Les gratte-ciel soviétiques sont presque tous surmontés d’une flèche rappelant celles des cathédrales gothiques, à l’extrémité de laquelle une énorme étoile d’or frappée aux symboles révolutionnaires de la faucille et du marteau, rayonne de toute sa splendeur sur la ville, qu’elle domine à plus de 200 mètres. Ces bâtisses, semblables aux temples d’une religion syncrétiste qu’on appela alors le communisme, sont flanquées sur leurs péristyles et leurs balcons-terrasses de statues aux visages hiératiques, exécutées dans le plus pur style « réaliste-socialiste » exaltant la gloire du travailleur prolétaire dans tous les domaines, aussi bien dans les arts et la culture, l’architecture et la médecine, qu’aux champs et à l’usine, chacun d’eux exhibant l’emblème (compas, livre, caducée ou marteau…) qui symbolise sa spécialité. L’ édification de l’Hôtel Ukraine a commencé en 1953, sur le projet des architectes A. Mordvinov et V Kalanchine, et de l’ingénieur
P. Krassilinikov. Lorsqu’il ouvrit ses portes le 25 mai 1957, c’était le plus grand hôtel d’Europe. L’ambition des architectes de l’époque, qui avaient eu accès aux documents ultra-secrets concernant les techniques de construction des gratte-ciel de Manhattan, était de faire plus grand, plus beau, plus imposant, plus haut, que les monumentales architectures new-yorkaises, en d’autres termes de rivaliser avec les prestigieux édifices du congénital ennemi américain,dont les tours s’élevaient jusqu’aux étoiles et narguaient les rouges éclaireurs de l’Espace, jetant leurs ombres détestables sur le soleil levant du Saint-Empire Soviétique.

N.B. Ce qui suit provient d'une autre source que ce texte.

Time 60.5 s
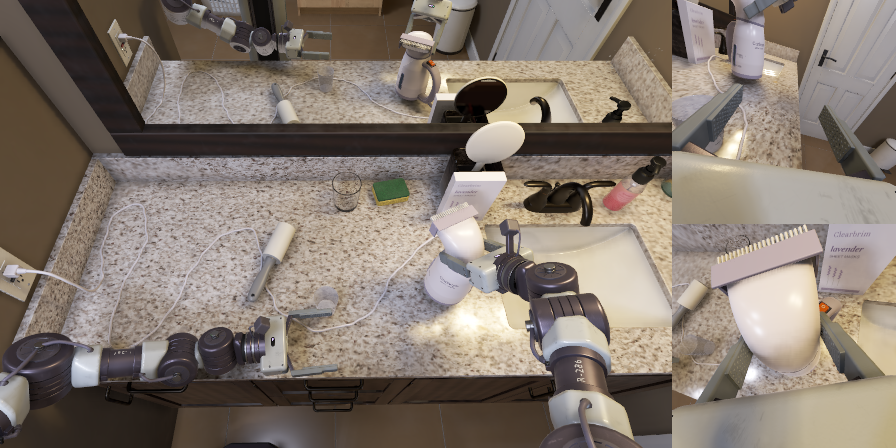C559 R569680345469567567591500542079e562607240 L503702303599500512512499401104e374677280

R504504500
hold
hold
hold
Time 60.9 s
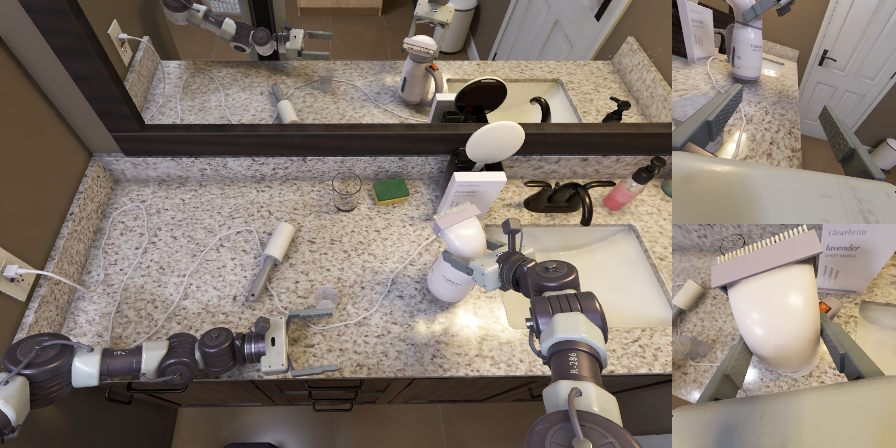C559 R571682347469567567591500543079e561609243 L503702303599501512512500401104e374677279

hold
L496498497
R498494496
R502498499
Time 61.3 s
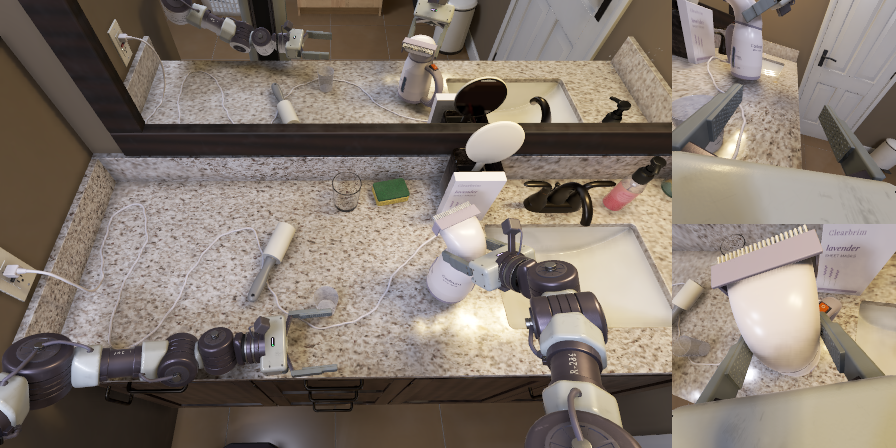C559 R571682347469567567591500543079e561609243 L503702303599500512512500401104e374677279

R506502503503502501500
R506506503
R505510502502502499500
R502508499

J’habitais alors à l’autre extrémité du quai Taras Chevtchenko, s’étirant sur quelques kilomètres à partir de l’immense Hôtel Ukraine, qui était le point de mire et le point culminant de la promenade quotidienne que je m’imposais, pour laisser se développer ma rêverie sur les remous de la rivière des sensations provoquées par cette énorme pièce montée, ce château de conte de fées renaissance, cette cathédrale gothique et baroque, élevée à la gloire d’une religion engloutie pour toujours dans les tourbillons de l’histoire. Et je m’interrogeais, assailli de multiples questions et de doutes :
À quoi sert aujourd’hui cette église ornée d’emblèmes exaltant le socialisme, où résidaient les grands-prêtres
et les archi-diacres d’une religion disparue ?
Que peut signifier cette architecture toujours intacte, qui témoigne de la grandeur révolue, du rêve fou, de l’utopie selon laquelle vécurent des générations et des générations, dont beaucoup de représentants vivent encore, et passant à côté se demandent : « Qu’est-ce qui s’est passé et qu’est le présent ? Est-ce un miroir du passé tendu vers l’avenir, ou le miroir brisé d’un avenir sans passé, d’un amour effacé, d’une croyance écrasée par la marche ininterrompue de l’histoire…? » Et de se consoler en citant ces vers de Tioutchev, le poète diplomate :
On ne peut pas comprendre la Russie par la raison (…)
On peut seulement croire en la Russie !
Le socialisme était-il une religion d’État ?
À quoi servent maintenant ces statues et ces étoiles, emblèmes d’un passé révolu ?
Que sont l’homme idéal socialiste et le Destin humain (l’Homme d’une manière générale), en regard de ce délire architectural qui exprime la volonté de puissance d’un seul homme ?
Quelle attitude intellectuelle et morale, adopter face au rayonnement de gloire immortelle que diffusent les pierres de ce temple toujours intact, élevé pour glorifier un culte idéal, qui n’a plus d’apôtres ?
Qu’est-ce que la mort, et qu’est-ce que l’Atlantide ?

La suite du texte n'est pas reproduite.